What does it mean to be a great example? The size of the model – the trained neural network – is measured by the number of components involved. This is the content of the network that is constantly updated during training and then used to generate model predictions. In short, the more complex the model, the more information that can be incorporated into its research, as well as its predictions about the new data will be.

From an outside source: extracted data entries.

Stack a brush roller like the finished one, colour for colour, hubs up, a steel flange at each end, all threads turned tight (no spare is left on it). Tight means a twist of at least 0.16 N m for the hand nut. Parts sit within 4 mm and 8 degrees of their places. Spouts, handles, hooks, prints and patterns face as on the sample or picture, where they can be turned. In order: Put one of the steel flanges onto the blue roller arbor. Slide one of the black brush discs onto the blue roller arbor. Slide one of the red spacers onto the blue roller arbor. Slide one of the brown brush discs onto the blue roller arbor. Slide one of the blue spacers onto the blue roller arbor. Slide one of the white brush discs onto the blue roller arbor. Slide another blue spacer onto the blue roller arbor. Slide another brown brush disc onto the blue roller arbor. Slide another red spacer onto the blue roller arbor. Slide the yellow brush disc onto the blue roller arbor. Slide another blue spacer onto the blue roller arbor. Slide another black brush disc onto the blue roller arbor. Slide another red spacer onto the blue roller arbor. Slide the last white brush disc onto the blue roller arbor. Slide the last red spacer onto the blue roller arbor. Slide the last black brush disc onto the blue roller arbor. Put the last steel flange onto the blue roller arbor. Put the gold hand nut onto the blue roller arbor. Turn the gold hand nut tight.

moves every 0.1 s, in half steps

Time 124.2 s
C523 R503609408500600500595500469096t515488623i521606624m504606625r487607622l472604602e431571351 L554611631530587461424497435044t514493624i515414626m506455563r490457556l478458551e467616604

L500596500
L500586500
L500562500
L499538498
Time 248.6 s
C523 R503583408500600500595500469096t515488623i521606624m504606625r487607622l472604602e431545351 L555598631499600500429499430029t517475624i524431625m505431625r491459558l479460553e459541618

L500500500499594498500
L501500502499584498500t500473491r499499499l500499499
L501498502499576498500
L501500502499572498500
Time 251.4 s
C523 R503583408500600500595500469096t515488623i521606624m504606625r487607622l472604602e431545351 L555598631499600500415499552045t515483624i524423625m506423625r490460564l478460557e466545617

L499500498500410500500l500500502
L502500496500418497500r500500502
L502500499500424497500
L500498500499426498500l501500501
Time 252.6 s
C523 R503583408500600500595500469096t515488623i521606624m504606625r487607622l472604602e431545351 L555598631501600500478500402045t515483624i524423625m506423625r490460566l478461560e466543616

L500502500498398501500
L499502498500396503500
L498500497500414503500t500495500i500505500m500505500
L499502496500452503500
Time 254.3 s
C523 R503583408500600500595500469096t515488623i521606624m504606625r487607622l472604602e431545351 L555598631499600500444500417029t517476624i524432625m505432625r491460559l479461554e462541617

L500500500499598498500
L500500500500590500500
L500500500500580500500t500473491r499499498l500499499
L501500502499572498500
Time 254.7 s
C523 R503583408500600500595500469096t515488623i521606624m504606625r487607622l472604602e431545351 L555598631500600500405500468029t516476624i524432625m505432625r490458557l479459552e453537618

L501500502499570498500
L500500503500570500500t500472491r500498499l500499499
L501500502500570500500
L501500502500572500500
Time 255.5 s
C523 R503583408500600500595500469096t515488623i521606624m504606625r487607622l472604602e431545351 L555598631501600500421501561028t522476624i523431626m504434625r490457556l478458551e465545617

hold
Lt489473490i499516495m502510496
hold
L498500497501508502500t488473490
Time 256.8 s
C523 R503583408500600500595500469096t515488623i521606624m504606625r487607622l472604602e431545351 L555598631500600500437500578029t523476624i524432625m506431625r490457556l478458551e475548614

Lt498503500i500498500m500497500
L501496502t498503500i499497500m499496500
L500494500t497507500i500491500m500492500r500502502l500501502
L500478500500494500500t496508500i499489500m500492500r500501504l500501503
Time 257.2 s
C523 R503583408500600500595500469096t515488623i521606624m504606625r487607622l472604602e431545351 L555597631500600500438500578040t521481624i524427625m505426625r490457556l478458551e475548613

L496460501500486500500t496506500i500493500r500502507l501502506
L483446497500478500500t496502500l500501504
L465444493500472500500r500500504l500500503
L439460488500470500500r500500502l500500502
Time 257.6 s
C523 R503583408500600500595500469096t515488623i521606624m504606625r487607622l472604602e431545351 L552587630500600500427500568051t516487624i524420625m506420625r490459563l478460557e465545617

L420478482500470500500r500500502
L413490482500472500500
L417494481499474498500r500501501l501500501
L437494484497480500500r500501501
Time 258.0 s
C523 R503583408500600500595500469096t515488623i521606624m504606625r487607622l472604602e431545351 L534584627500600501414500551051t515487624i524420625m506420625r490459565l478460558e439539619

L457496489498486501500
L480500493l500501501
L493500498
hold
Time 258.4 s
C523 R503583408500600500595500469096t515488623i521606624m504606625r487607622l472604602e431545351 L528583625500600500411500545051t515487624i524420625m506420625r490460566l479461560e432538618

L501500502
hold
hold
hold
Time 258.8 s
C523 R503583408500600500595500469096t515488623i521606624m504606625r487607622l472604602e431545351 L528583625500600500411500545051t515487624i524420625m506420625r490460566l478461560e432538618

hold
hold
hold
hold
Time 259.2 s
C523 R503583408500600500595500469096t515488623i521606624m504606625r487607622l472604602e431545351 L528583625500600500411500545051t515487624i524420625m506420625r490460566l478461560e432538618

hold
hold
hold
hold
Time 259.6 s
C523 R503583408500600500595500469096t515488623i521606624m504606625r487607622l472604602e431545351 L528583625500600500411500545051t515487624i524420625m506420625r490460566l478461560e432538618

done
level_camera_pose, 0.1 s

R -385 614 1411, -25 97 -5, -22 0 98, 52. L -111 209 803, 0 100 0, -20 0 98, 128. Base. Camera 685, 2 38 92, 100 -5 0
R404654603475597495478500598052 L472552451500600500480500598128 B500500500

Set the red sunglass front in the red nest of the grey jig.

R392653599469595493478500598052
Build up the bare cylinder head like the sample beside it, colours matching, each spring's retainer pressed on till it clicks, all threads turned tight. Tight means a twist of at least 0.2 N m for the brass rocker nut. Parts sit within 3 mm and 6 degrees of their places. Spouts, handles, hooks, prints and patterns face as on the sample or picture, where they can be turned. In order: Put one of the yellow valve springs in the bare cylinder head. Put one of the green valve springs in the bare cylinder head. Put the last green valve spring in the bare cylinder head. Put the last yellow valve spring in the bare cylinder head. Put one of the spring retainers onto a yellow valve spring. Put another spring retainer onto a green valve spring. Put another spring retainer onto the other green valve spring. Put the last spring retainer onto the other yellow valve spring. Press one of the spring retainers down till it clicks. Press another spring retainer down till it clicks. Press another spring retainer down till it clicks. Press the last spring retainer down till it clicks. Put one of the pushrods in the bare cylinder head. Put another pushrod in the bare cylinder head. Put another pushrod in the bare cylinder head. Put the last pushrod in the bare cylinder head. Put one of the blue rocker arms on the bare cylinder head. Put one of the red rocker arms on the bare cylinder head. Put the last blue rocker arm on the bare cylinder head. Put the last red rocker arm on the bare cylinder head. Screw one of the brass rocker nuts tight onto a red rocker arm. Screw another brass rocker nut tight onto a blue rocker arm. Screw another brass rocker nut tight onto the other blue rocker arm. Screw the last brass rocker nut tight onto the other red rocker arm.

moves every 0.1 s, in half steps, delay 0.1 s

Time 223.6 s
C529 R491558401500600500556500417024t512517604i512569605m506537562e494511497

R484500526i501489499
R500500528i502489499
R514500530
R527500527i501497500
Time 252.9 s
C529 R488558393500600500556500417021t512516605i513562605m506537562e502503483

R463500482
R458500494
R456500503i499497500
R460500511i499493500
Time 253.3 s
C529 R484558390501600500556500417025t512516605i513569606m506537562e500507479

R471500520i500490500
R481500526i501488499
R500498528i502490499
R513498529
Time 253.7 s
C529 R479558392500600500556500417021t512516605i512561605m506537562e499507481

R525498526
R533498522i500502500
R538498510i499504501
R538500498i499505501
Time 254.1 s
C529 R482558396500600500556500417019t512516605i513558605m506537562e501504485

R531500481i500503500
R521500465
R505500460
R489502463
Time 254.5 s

GPT-3 has 175 billion units – 10 times more than its predecessor, GPT-2. But the GPT-3 is smaller than the 2021 class. Jurassic-1, the largest commercial language launched by US startup AI21 Labs in September, on the edge of the GPT-3 with 178 billion shares. Gopher, a new version released by DeepMind in December, owns 280 billion shares. Megatron-Turing NLG is worth 530 billion. The Google Switch-Transformer and GLaM models have a share of 1.2 trillion respectively.
What is happening is not limited to the US. This year Chinese tech giant Huawei has launched a $ 200 billion platform called PanGu. Inspur, a Chinese company, produced 1.0 billion yuan, a sample of 245 billion. Baidu and Peng Cheng Laboratory, a research organization in Shenzhen, have launched PCL-BAIDU Wenxin, a model with 280 billion units that Baidu is already using for a variety of purposes, including online research, news feeds, and smart speakers. And Beijing Academy of AI announced Wu Dao 2.0, which has 1.75 trillion shares.
To date, South Korean online research company Naver has announced the HyperCLOVA brand, with a total of 204 billion shares.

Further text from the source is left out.